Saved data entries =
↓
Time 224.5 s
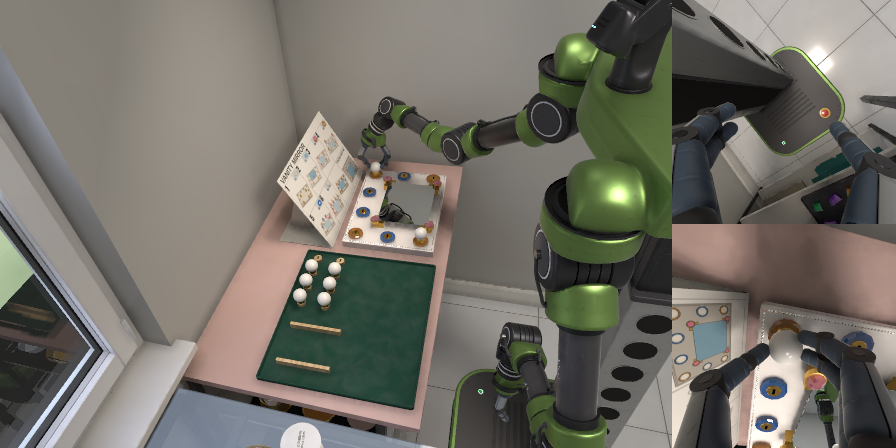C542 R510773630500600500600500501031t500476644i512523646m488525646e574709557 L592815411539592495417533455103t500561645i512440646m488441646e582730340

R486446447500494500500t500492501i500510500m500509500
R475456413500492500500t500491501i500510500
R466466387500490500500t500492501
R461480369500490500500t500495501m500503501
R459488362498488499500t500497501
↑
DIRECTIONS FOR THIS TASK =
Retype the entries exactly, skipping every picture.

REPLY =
Time 224.5 s
C542 R510773630500600500600500501031t500476644i512523646m488525646e574709557 L592815411539592495417533455103t500561645i512440646m488441646e582730340

R486446447500494500500t500492501i500510500m500509500
R475456413500492500500t500491501i500510500
R466466387500490500500t500492501
R461480369500490500500t500495501m500503501
R459488362498488499500t500497501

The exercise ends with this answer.